Thursday, October 19, 2006

Faith and Doubt, Part Two: Disappointed Thomas

The apostle Thomas had the opportunity to be the first person to believe the gospel by faith. Instead, he became the 15th or so to believe the gospel based on sight.

Here’s how the story goes. Jesus appeared to several women, and to ten apostles, after his resurrection. But Thomas wasn’t around. Then we read:

So the other disciples told him, "We have seen the Lord." But he said to them, "Unless I see in his hands the mark of the nails, and place my finger into the mark of the nails, and place my hand into his side, I will never believe."
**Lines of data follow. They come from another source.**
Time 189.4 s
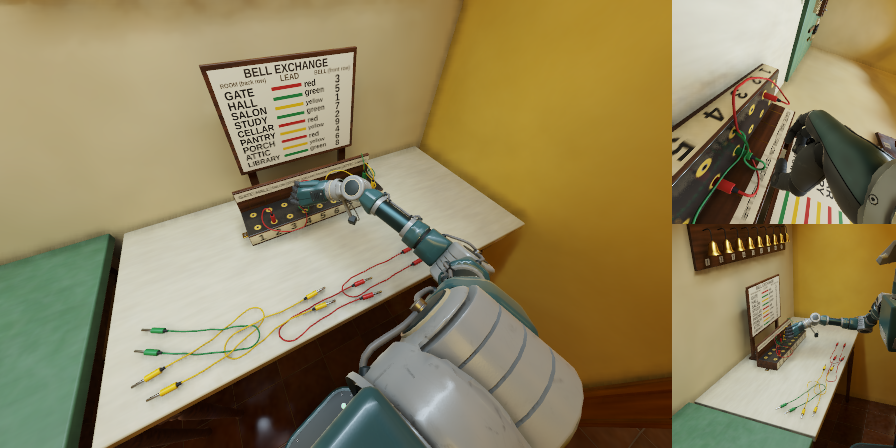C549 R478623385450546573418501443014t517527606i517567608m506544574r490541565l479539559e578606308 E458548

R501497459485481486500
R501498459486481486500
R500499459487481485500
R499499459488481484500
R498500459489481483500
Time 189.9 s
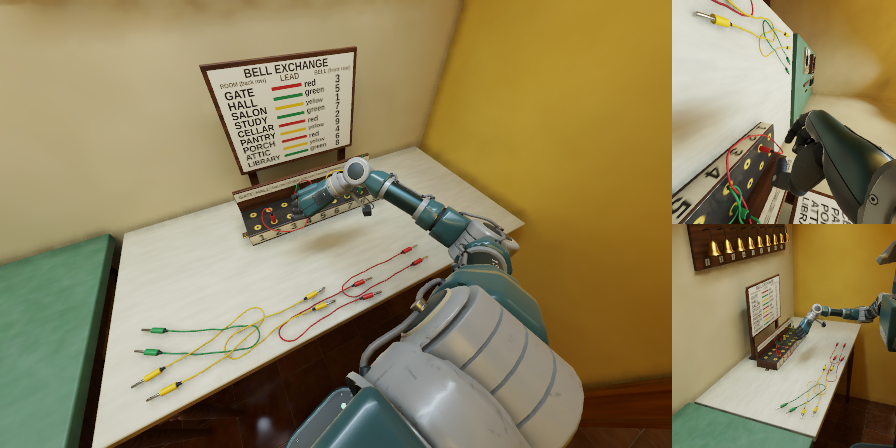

Eight days later, his disciples were inside again, and Thomas was with them. Although the doors were locked, Jesus came and stood among them and said, "Peace be with you."

Then he said to Thomas, "Put your finger here, and see my hands; and put out your hand, and place it in my side. Do not disbelieve, but believe."

Thomas answered him, "My Lord and my God!"

Jesus said to him, "Have you believed because you have seen me? Blessed are those who have not seen and yet have believed." (John 20:24-29)

Notice how strongly Thomas expressed his doubt: “Unless I see…I will never believe!” Rather than Doubting Thomas it would be more accurately to speak of Unbelieving Thomas.

What do you think led to Thomas’ disbelief? There are a variety of possibilities. Perhaps he was simply a skeptic, the sort we encounter in our culture regularly – someone who believed only what his eyes could see. Yet this seems the least likely option considering that he was born into a long tradition of monotheism, had witnessed firsthand the miracles of Jesus, and had confessed his faith in God in the past. Thomas is probably not the patron saint of skepticism – if skeptics have need of such patronage.

Another option is that Thomas was unwilling to quickly adopt a belief that would so radically change his life. To believe in Jesus’ resurrection would affect his understanding of the resurrection - first century Jews believed the righteous would rise someday, but not now. More significantly, such a belief would radicalize his understanding of Jesus and of himself as Jesus’ disciple and spokesperson. I know that many people are hesitant to truly give Jesus a chance because they don’t want their life changed too dramatically.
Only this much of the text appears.